Process pre-flight and anomaly governance
Source:vignettes/process-preflight-and-anomaly-governance.Rmd
process-preflight-and-anomaly-governance.RmdScope
This workflow places a data-quality gate before biometric/process modelling. It is designed to protect calibration, DIF, scoring, process-IRT, and deployment analyses from poor signal quality. It does not classify motivation, misconduct, diagnosis, or ability.
Pre-flight specification
spec <- process_preflight_spec(
min_gaze_validity = 0.80,
min_pupil_validity = 0.70,
max_gaze_missingness = 0.25,
max_pupil_missingness = 0.30,
min_valid_trial_fraction = 0.70
)
audit <- audit_biometric_preflight(
trial_data,
by = c("person_id", "recording_id"),
spec = spec
)
preflight_decisions(audit)
preflight_failures(audit)
preflight_exclusion_manifest(audit)
plot(audit, type = "heatmap")
plot(audit, type = "decision_counts")No rows are removed automatically.
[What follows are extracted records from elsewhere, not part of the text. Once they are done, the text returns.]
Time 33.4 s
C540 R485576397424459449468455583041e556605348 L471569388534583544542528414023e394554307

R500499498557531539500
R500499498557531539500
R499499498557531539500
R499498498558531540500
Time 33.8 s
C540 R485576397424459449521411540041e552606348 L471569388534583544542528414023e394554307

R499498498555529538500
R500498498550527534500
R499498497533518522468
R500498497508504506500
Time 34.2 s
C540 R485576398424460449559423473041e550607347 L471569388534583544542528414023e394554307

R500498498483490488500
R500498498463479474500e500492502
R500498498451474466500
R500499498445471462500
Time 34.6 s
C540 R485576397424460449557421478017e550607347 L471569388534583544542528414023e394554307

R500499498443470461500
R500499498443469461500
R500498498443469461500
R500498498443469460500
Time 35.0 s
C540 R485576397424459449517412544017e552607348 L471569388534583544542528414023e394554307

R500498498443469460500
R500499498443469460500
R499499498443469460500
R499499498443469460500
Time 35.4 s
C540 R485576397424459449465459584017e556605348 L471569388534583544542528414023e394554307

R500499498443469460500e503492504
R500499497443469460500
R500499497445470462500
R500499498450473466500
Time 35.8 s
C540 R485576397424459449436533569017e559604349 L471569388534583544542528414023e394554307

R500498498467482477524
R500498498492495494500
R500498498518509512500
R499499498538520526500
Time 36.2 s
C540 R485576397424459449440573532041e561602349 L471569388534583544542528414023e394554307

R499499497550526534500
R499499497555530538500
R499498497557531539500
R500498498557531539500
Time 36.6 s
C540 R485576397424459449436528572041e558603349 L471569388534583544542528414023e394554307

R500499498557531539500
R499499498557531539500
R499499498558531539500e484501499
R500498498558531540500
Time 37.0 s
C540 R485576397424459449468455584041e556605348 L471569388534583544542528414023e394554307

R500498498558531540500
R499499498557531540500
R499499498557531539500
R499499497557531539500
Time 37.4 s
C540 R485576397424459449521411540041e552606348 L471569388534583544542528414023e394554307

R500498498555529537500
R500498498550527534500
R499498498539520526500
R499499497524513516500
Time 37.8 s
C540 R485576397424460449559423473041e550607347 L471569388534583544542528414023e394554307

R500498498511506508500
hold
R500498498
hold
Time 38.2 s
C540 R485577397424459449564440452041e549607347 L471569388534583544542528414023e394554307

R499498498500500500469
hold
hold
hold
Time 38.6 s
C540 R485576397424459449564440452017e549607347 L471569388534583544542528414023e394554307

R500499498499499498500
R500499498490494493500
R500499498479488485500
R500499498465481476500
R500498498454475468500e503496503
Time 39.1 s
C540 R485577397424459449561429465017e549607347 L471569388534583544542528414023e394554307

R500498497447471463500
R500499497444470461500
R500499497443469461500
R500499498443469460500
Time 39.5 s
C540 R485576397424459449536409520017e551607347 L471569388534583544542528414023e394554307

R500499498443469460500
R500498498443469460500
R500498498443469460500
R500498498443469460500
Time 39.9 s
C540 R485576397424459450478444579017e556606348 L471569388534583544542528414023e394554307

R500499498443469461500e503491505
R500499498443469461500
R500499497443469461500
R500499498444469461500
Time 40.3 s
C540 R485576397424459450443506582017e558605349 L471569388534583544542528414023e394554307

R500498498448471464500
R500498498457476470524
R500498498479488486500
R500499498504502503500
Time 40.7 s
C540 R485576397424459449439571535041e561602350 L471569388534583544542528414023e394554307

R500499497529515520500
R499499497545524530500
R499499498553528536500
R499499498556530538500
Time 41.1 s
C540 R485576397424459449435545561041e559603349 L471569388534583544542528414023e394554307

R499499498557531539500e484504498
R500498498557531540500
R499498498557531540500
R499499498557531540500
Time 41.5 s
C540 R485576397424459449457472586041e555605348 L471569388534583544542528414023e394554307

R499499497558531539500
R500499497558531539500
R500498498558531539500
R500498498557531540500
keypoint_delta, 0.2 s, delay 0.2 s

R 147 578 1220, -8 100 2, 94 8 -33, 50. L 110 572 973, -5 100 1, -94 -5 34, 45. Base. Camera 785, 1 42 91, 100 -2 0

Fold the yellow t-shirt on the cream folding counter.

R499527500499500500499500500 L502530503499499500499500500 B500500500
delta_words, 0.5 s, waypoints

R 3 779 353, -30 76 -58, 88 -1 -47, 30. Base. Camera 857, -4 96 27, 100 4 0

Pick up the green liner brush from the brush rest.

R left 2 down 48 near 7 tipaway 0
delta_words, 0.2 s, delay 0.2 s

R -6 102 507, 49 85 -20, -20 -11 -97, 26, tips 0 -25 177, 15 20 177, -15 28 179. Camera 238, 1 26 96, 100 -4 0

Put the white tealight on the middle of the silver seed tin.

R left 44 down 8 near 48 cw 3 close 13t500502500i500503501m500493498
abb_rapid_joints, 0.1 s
apply_preflight_decision() performs filtering only when
explicitly requested and records what decision levels were retained.
Multivariate anomaly review
anomaly <- audit_process_anomalies(
person_process_data,
person = "person_id",
metrics = c("rt_ms", "dwell_ms", "pupil_peak", "valid_gaze_prop")
)
process_anomaly_distance(anomaly)
plot(anomaly)The Mahalanobis distance is a review statistic. A large distance can reflect calibration problems, glasses, lighting, tracker loss, atypical viewing, or other benign causes.